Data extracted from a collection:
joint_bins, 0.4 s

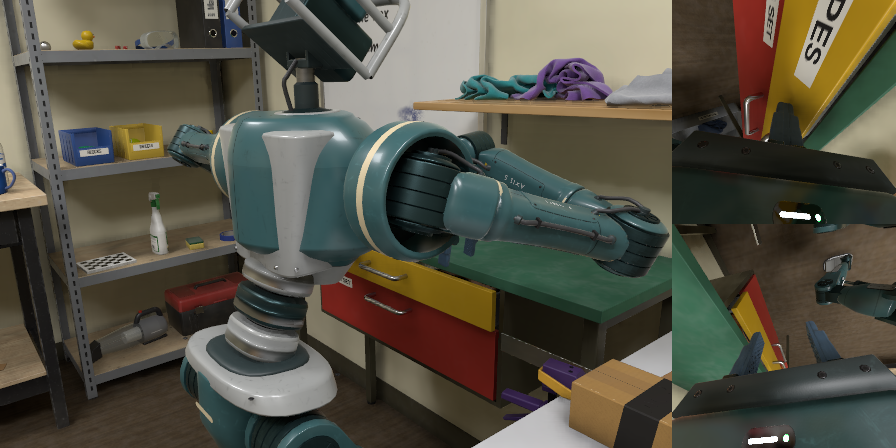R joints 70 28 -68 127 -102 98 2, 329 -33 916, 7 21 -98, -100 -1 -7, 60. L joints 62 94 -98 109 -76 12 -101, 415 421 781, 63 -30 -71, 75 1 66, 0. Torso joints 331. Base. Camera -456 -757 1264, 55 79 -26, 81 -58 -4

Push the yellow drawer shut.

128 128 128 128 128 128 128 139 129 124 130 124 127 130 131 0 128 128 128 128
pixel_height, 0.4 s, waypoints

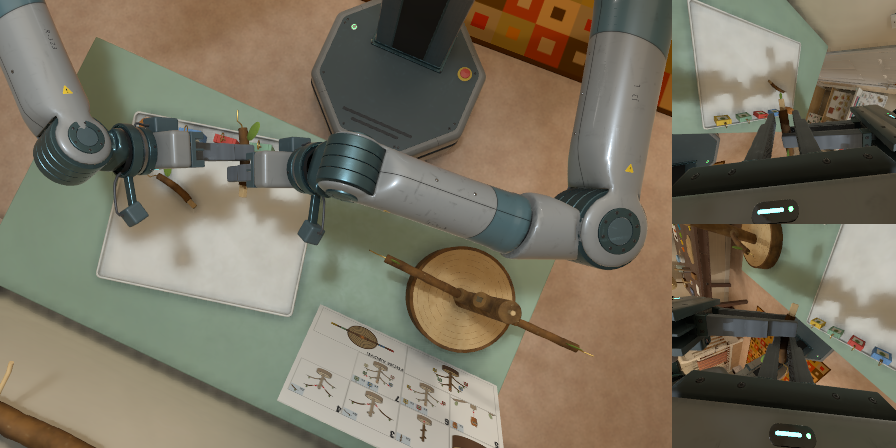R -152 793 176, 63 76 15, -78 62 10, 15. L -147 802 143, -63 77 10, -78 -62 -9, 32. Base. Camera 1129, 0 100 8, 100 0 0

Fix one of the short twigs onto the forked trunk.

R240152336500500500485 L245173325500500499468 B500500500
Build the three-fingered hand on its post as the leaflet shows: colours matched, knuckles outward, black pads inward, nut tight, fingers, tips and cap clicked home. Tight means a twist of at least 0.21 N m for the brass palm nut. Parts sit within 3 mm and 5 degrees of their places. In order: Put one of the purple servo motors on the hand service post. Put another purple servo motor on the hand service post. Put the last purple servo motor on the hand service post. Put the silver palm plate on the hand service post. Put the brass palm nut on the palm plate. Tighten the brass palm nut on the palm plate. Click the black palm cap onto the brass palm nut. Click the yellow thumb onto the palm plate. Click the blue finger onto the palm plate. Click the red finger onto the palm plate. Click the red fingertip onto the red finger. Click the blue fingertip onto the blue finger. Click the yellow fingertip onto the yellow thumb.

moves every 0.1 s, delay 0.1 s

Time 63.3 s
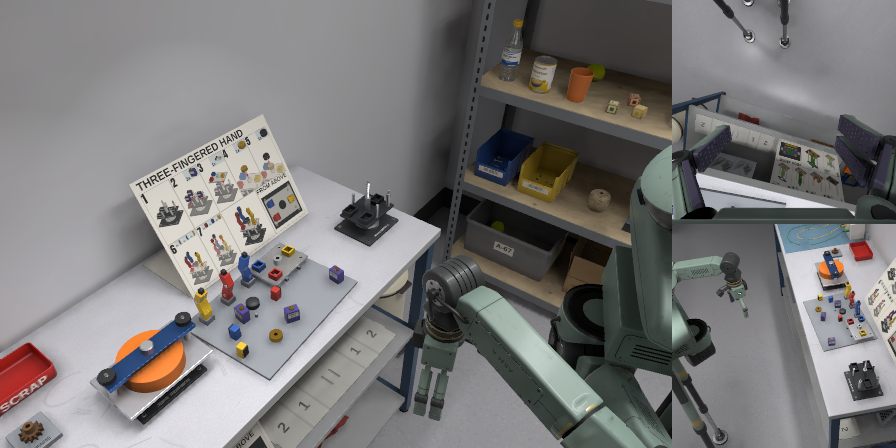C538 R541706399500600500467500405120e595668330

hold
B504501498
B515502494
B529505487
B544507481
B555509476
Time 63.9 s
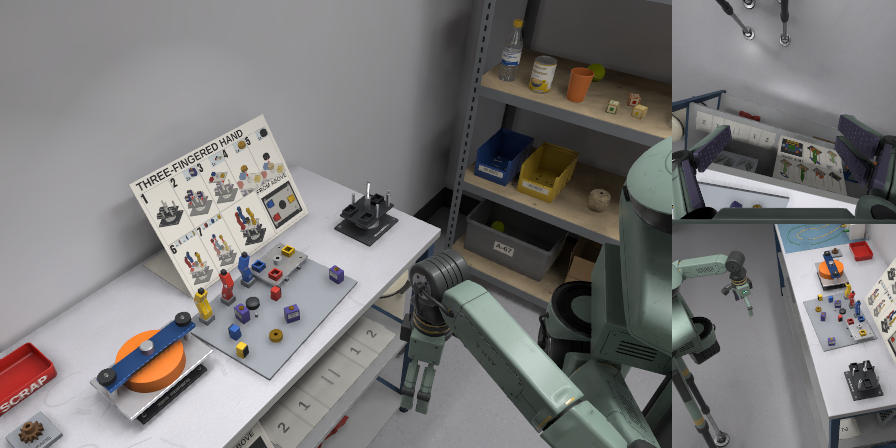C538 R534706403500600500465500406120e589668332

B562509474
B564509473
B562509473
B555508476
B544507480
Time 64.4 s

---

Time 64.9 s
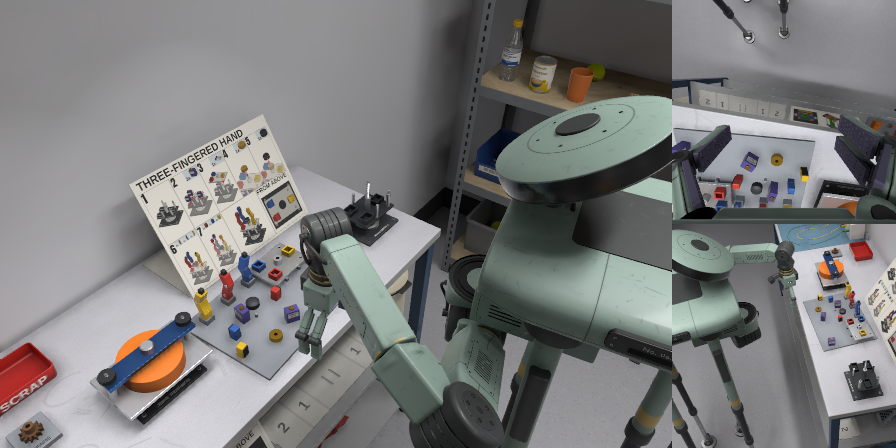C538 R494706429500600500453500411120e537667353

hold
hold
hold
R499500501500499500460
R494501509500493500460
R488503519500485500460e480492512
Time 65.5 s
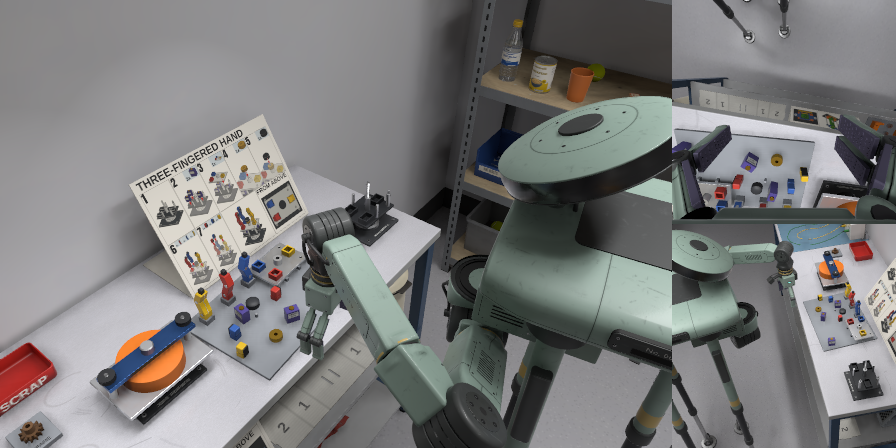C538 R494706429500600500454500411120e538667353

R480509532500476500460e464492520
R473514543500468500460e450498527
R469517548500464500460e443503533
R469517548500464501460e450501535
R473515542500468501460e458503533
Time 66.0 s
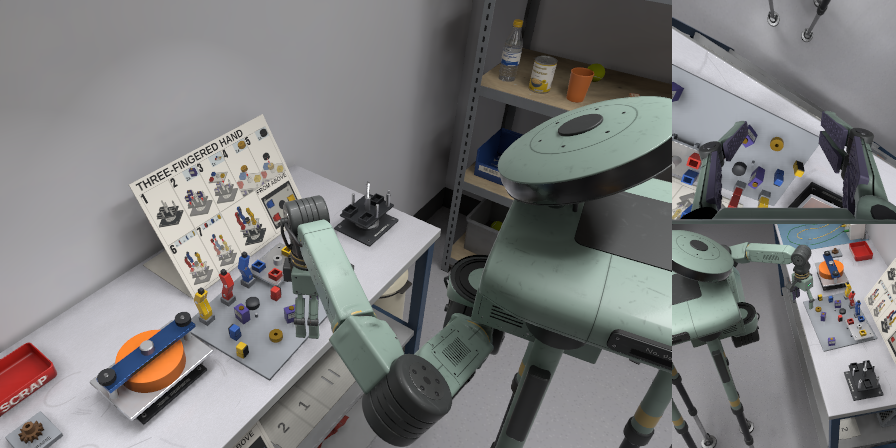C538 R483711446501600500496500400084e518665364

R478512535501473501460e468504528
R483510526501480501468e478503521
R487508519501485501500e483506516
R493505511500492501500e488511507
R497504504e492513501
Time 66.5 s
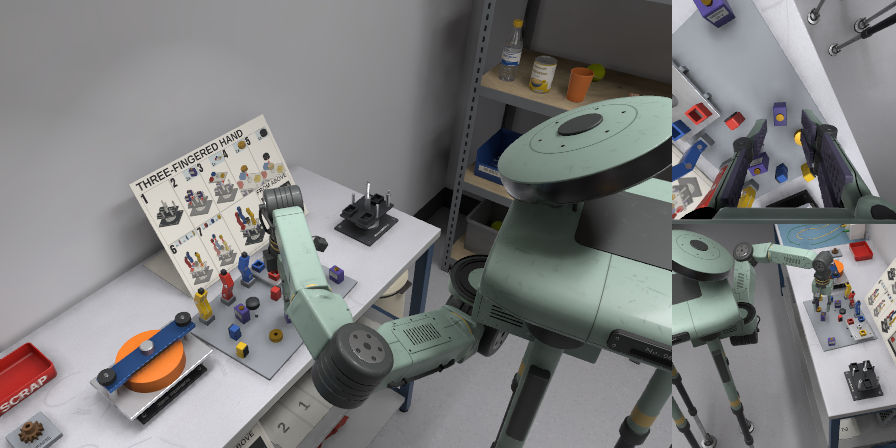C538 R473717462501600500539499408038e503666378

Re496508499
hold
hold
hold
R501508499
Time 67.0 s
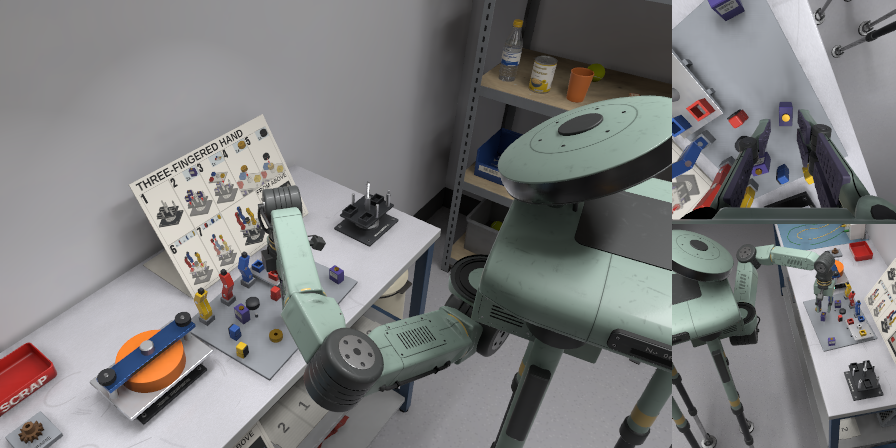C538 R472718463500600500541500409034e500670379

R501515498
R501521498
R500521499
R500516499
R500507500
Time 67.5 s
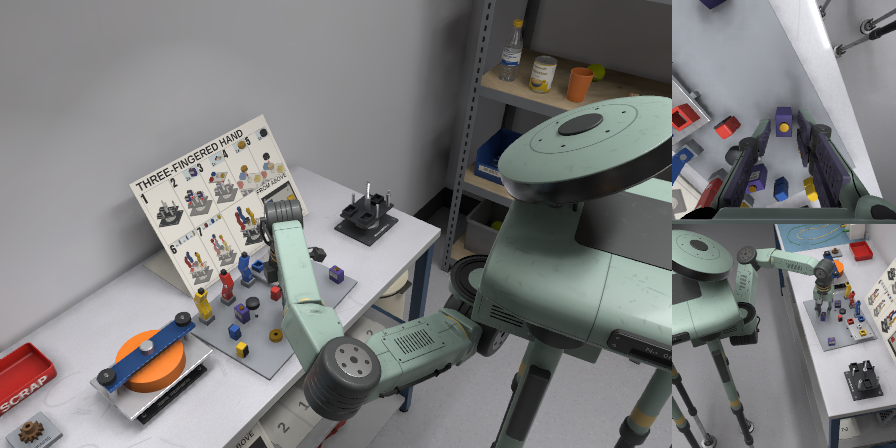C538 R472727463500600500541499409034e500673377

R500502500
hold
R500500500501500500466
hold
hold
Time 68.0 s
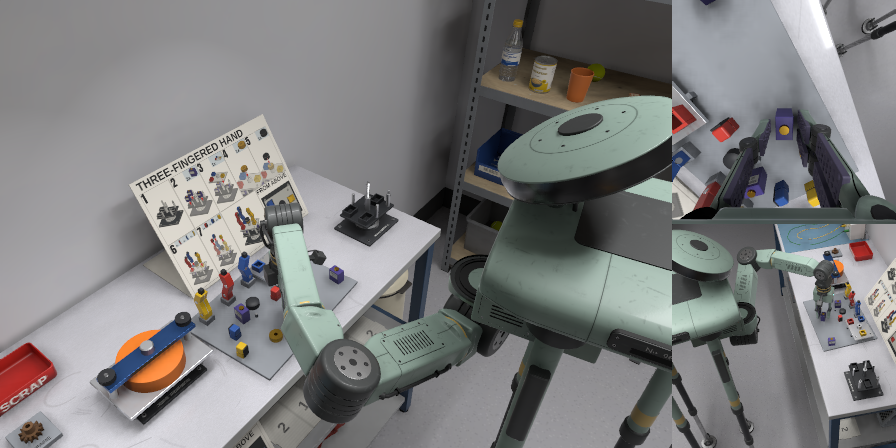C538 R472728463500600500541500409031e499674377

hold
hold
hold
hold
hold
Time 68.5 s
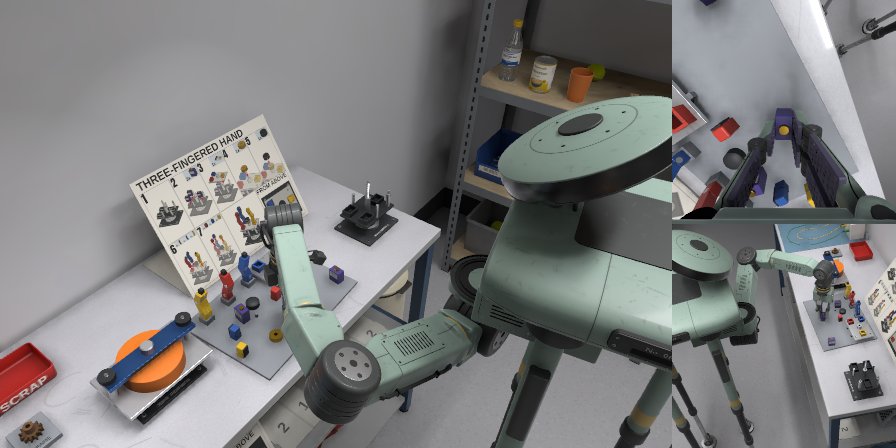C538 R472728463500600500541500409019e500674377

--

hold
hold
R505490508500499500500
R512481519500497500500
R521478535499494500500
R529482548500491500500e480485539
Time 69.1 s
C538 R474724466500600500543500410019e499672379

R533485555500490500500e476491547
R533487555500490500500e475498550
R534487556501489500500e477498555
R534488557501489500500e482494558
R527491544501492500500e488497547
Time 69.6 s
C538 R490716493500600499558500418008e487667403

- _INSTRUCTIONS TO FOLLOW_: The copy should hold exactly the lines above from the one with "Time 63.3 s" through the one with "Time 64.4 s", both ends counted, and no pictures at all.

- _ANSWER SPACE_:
Time 63.3 s
C538 R541706399500600500467500405120e595668330

hold
B504501498
B515502494
B529505487
B544507481
B555509476
Time 63.9 s
C538 R534706403500600500465500406120e589668332

B562509474
B564509473
B562509473
B555508476
B544507480
Time 64.4 s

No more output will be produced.